M. Wood, Q.C. and S. Dickson for the appellant;

S.W. Bulgin, Q.C., Attorney General, C.M. Richards, Ag.Solicitor General and A. Mon Désir, Crown Counsel, for the Crown.

Cases cited:

(1) Att.-Gen. (Hong Kong) v. Wong Muk Ping, [1987] A.C. 501; [1987] 2 All E.R. 488; [1987] LRC (Crim) 315; (1987), 85 Cr. App. R. 167, followed.

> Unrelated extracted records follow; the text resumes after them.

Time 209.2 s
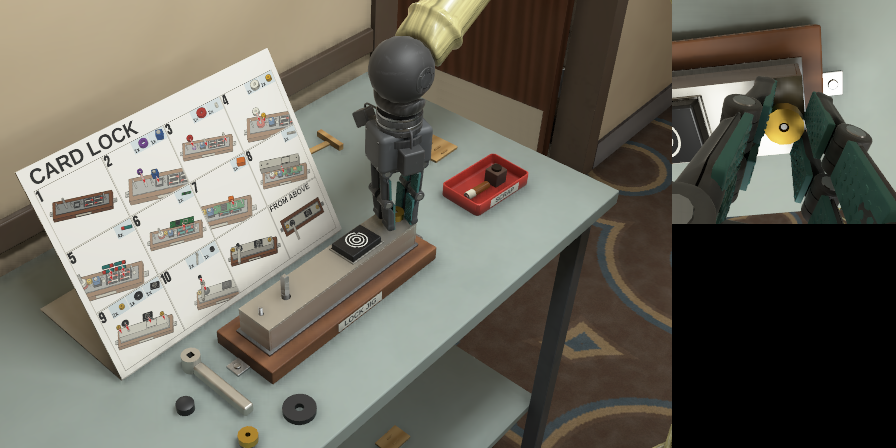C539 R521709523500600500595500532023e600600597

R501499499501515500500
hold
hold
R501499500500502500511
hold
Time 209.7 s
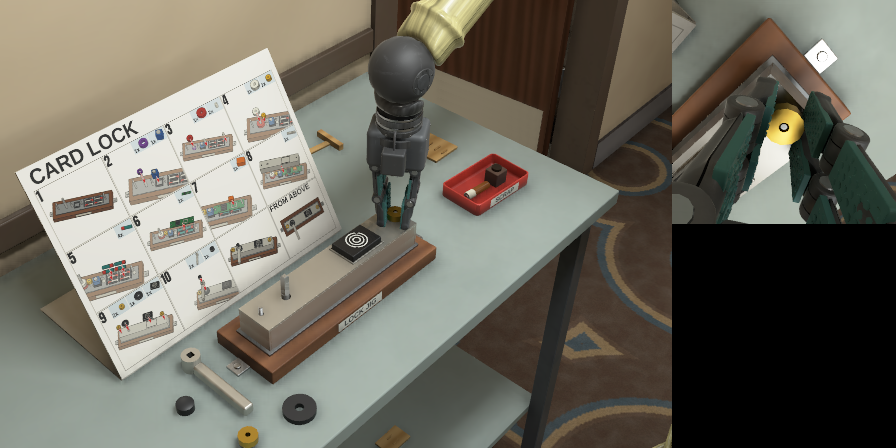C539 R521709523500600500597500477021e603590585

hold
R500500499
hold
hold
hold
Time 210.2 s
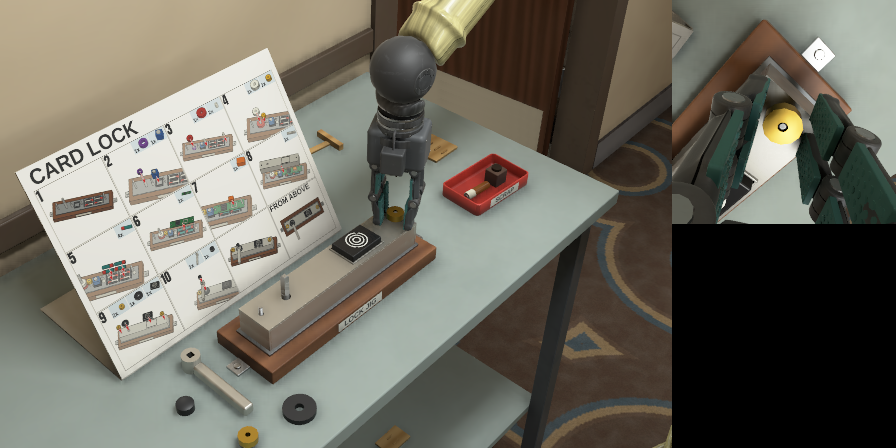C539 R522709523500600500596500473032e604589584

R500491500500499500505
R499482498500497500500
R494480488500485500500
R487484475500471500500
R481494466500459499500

(2) Johnson v. JohnsonUNK(2000), 200 C.L.R. 488, applied.

(3) Montgomery v. H.M. Advocate, [2003] 1 A.C. 641; 2000 S.C.C.R. 1044; 2001 S.L.T. 37; 2001 S.C. (P.C.) 1, referred to.

(4) Porter v. Magill, [2002] 2 A.C. 357; [2002] 1 All E.R. 465, applied.

(5) Pullar v. United KingdomHRC(1996), 22 E.H.R.R. 391; 1996 S.C.C.R. 755, applied.

(6) R. v. Baskerville, [1916] 2 K.B. 658; [1916–17] All E.R. Rep. 38; (1916), 12 Cr. App. R. 81, applied.

(7) R. v. HillsUNK(1988), 86 Cr. App. R. 26; [1987] Crim. L.R. 567, followed.

(8) R. v. Kilbourne, [1973] A.C. 729; [1973] 1 All E.R. 440, followed.

(9) R. v. Sussex JJ., ex p. McCarthy, [1924] K.B. 256; [1923] All E.R. Rep. 233, referred to.

Legislation construed:

Proceeds of Criminal Conduct Law (2001 Revision), s.22 (1):

‘Subject to subsection (3), whoever enters into or is otherwise concerned in an arrangement whereby-

(a) the retention or control by or on behalf of another (A) of property which is the proceeds of A”s criminal conduct is facilitated (whether by concealment, removal from the jurisdiction, transfer to nominees or otherwise); or

(b) property which is the proceeds of A”s criminal; conduct-

(i) are used to secure that funds are placed at A”s disposal …

knowing or suspecting that A is a person who is or has been engaged in criminal conduct or has benefited from criminal conduct, is guilty of an offence.’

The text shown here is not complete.